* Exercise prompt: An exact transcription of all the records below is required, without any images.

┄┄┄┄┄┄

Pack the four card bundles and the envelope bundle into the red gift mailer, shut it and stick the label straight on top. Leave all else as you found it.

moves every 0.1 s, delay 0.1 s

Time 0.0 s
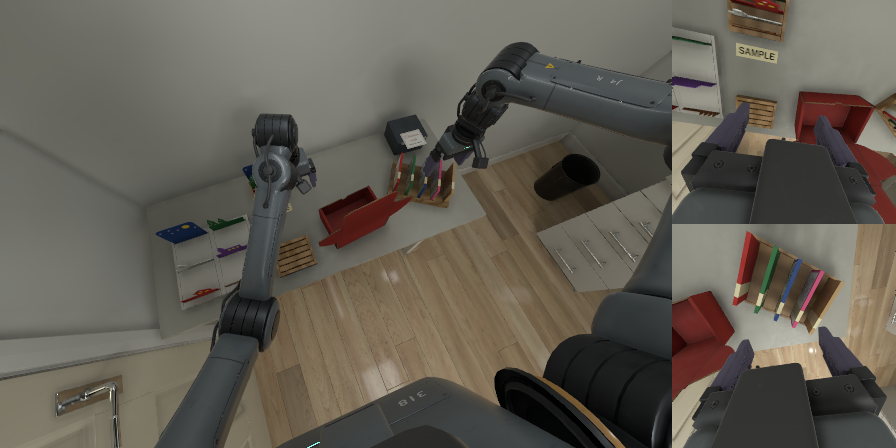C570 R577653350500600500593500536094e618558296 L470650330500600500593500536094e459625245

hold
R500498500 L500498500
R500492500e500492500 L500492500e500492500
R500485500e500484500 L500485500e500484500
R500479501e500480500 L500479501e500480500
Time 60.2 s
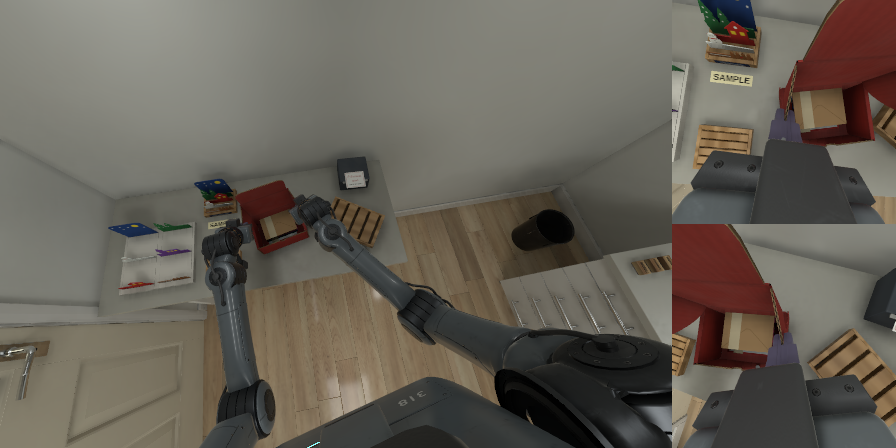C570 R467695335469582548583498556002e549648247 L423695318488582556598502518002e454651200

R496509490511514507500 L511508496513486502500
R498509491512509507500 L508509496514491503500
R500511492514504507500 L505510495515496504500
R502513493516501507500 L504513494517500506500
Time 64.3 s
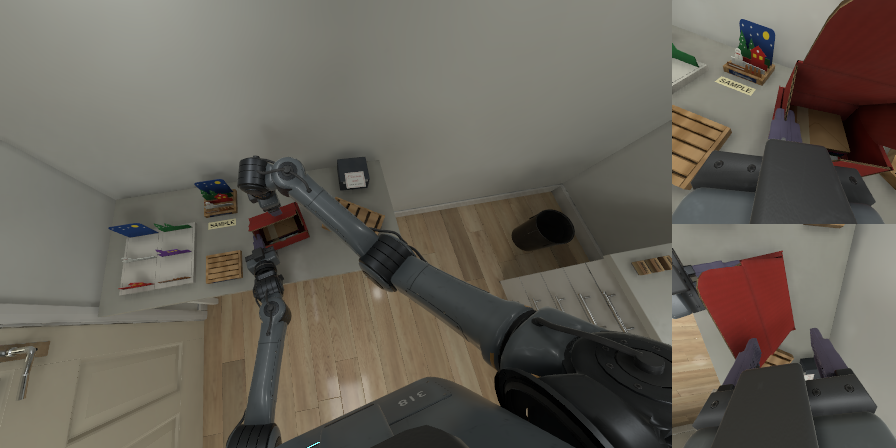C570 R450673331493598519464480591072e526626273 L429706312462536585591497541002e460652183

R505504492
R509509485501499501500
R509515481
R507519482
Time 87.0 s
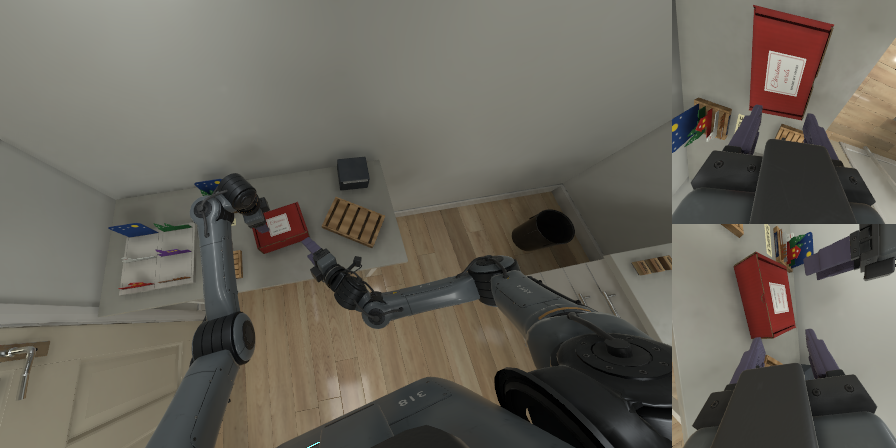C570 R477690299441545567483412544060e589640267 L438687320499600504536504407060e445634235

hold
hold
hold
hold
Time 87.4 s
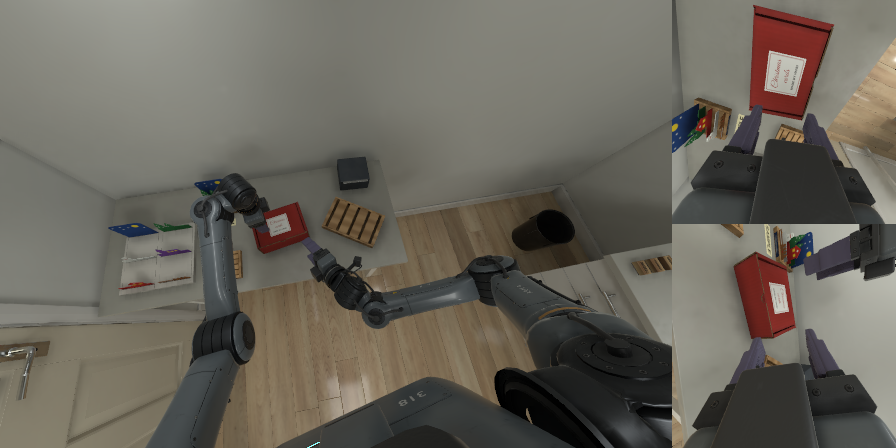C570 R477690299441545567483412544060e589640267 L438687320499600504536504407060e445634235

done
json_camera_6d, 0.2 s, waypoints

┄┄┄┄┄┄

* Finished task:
Pack the four card bundles and the envelope bundle into the red gift mailer, shut it and stick the label straight on top. Leave all else as you found it.

moves every 0.1 s, delay 0.1 s

Time 0.0 s
C570 R577653350500600500593500536094e618558296 L470650330500600500593500536094e459625245

hold
R500498500 L500498500
R500492500e500492500 L500492500e500492500
R500485500e500484500 L500485500e500484500
R500479501e500480500 L500479501e500480500
Time 60.2 s
C570 R467695335469582548583498556002e549648247 L423695318488582556598502518002e454651200

R496509490511514507500 L511508496513486502500
R498509491512509507500 L508509496514491503500
R500511492514504507500 L505510495515496504500
R502513493516501507500 L504513494517500506500
Time 64.3 s
C570 R450673331493598519464480591072e526626273 L429706312462536585591497541002e460652183

R505504492
R509509485501499501500
R509515481
R507519482
Time 87.0 s
C570 R477690299441545567483412544060e589640267 L438687320499600504536504407060e445634235

hold
hold
hold
hold
Time 87.4 s
C570 R477690299441545567483412544060e589640267 L438687320499600504536504407060e445634235

done
json_camera_6d, 0.2 s, waypoints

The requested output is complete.